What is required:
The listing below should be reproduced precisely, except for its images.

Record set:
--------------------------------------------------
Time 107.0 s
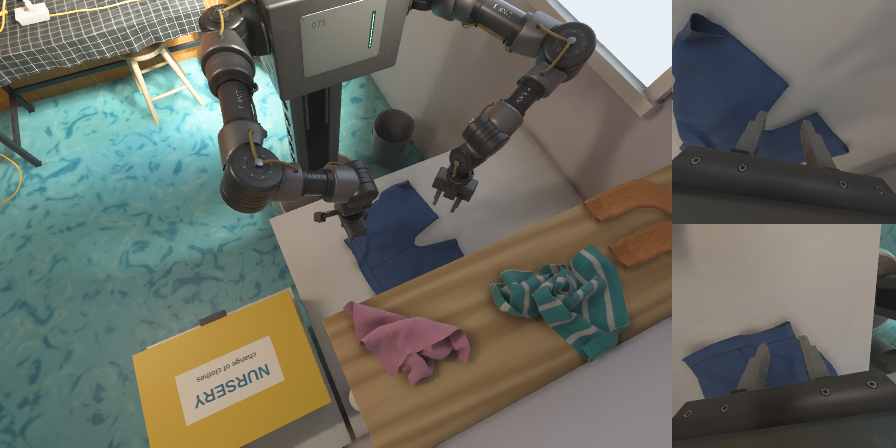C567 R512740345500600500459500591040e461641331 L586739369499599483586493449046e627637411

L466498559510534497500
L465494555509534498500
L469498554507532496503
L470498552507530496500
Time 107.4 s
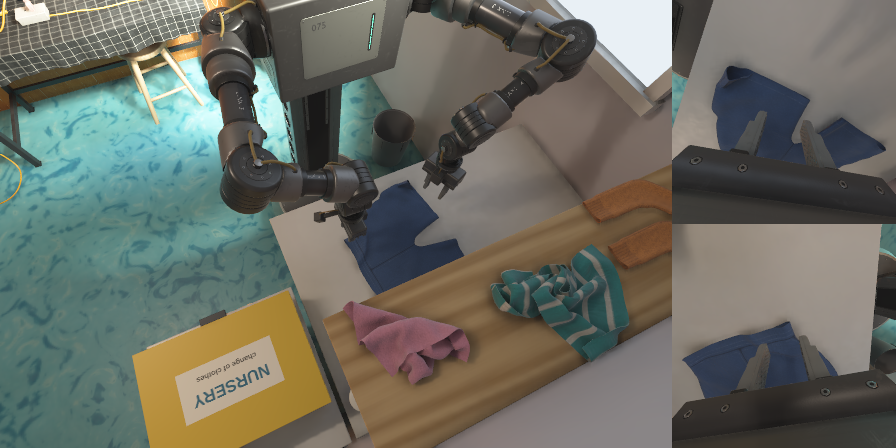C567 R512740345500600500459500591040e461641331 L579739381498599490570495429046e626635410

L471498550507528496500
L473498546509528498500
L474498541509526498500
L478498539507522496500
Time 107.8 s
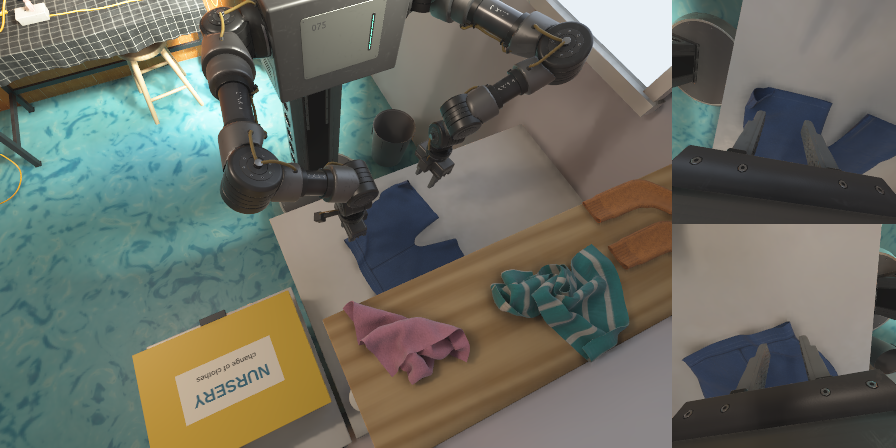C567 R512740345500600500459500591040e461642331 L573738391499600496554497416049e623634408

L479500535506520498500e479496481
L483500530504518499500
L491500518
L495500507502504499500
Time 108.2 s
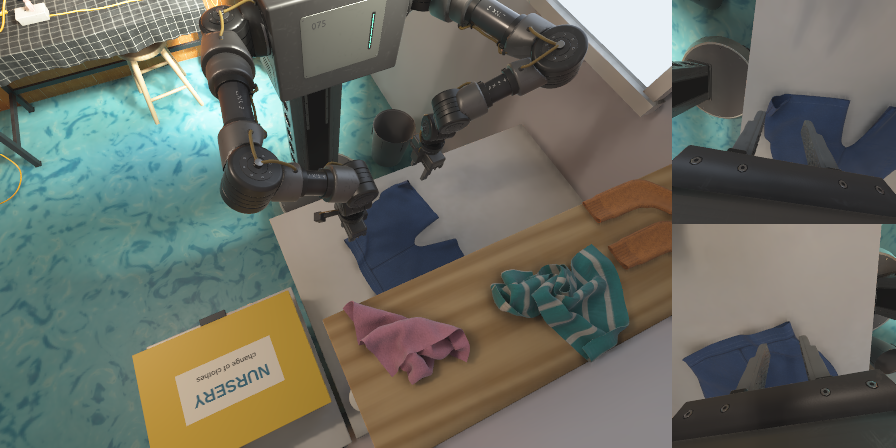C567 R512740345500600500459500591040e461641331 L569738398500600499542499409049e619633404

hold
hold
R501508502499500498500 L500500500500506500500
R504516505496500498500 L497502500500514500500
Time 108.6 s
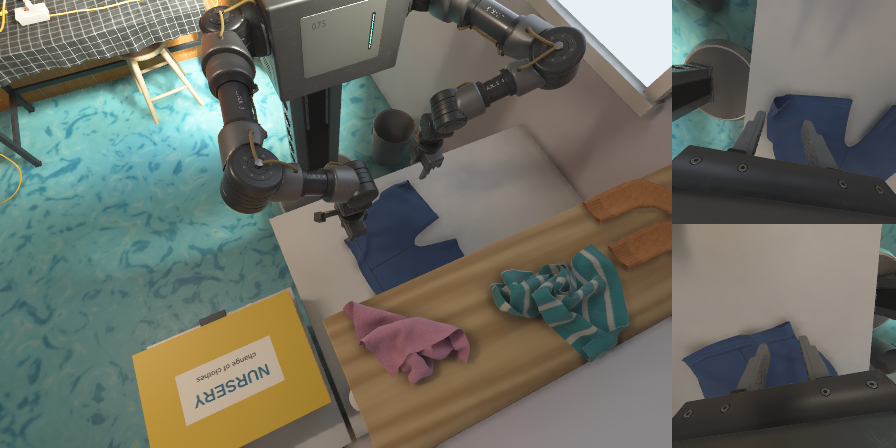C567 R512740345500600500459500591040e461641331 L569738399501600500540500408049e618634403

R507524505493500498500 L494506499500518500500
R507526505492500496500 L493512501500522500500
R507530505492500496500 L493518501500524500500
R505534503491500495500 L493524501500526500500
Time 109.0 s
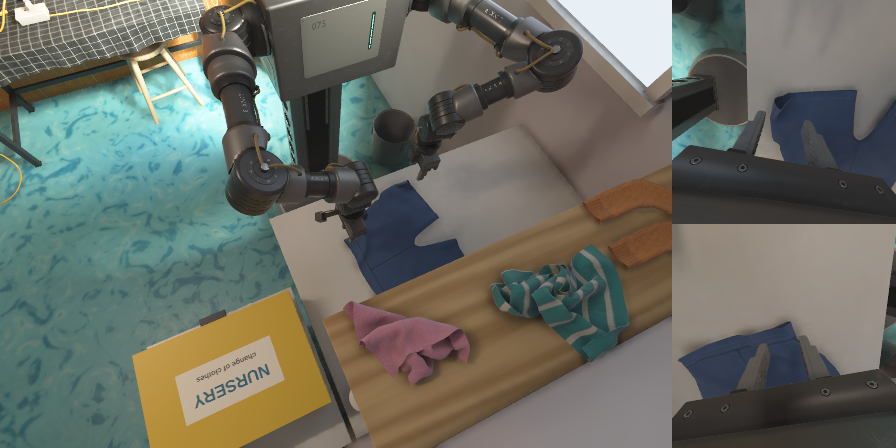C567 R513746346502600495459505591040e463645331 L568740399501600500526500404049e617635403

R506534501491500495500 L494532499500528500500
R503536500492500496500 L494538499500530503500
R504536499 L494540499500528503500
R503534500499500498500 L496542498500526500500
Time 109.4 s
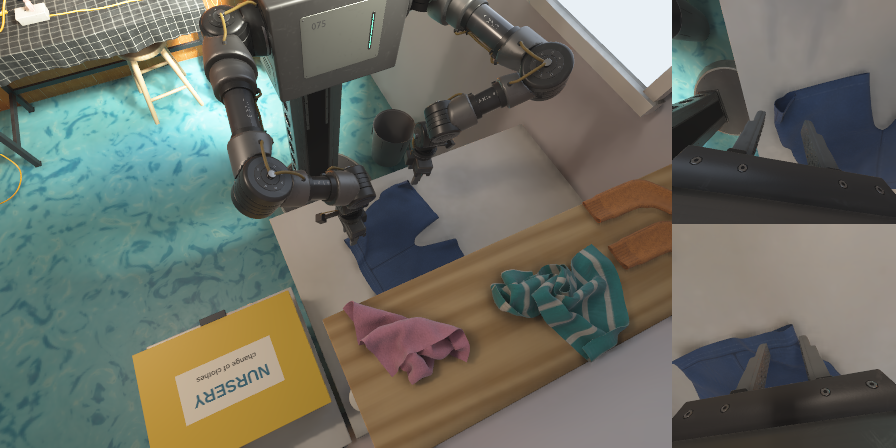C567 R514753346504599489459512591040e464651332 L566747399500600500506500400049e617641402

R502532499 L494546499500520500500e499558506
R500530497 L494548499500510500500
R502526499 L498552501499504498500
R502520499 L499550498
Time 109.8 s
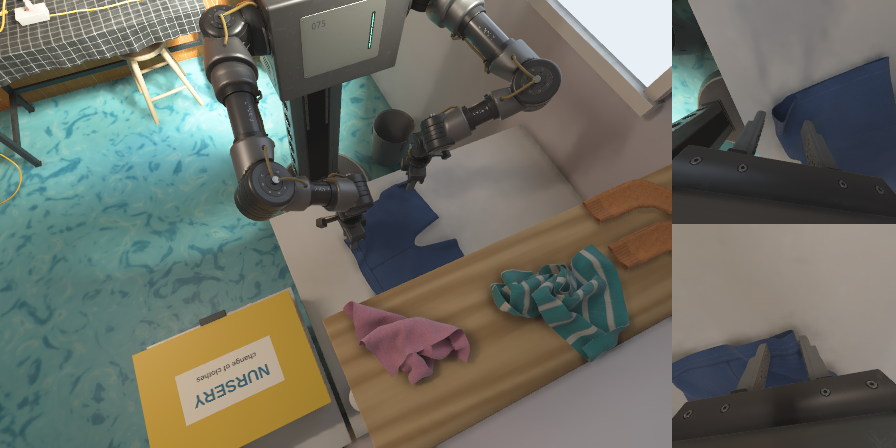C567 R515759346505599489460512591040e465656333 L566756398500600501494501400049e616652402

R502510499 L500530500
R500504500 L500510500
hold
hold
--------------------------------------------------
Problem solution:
Time 107.0 s
C567 R512740345500600500459500591040e461641331 L586739369499599483586493449046e627637411

L466498559510534497500
L465494555509534498500
L469498554507532496503
L470498552507530496500
Time 107.4 s
C567 R512740345500600500459500591040e461641331 L579739381498599490570495429046e626635410

L471498550507528496500
L473498546509528498500
L474498541509526498500
L478498539507522496500
Time 107.8 s
C567 R512740345500600500459500591040e461642331 L573738391499600496554497416049e623634408

L479500535506520498500e479496481
L483500530504518499500
L491500518
L495500507502504499500
Time 108.2 s
C567 R512740345500600500459500591040e461641331 L569738398500600499542499409049e619633404

hold
hold
R501508502499500498500 L500500500500506500500
R504516505496500498500 L497502500500514500500
Time 108.6 s
C567 R512740345500600500459500591040e461641331 L569738399501600500540500408049e618634403

R507524505493500498500 L494506499500518500500
R507526505492500496500 L493512501500522500500
R507530505492500496500 L493518501500524500500
R505534503491500495500 L493524501500526500500
Time 109.0 s
C567 R513746346502600495459505591040e463645331 L568740399501600500526500404049e617635403

R506534501491500495500 L494532499500528500500
R503536500492500496500 L494538499500530503500
R504536499 L494540499500528503500
R503534500499500498500 L496542498500526500500
Time 109.4 s
C567 R514753346504599489459512591040e464651332 L566747399500600500506500400049e617641402

R502532499 L494546499500520500500e499558506
R500530497 L494548499500510500500
R502526499 L498552501499504498500
R502520499 L499550498
Time 109.8 s
C567 R515759346505599489460512591040e465656333 L566756398500600501494501400049e616652402

R502510499 L500530500
R500504500 L500510500
hold
hold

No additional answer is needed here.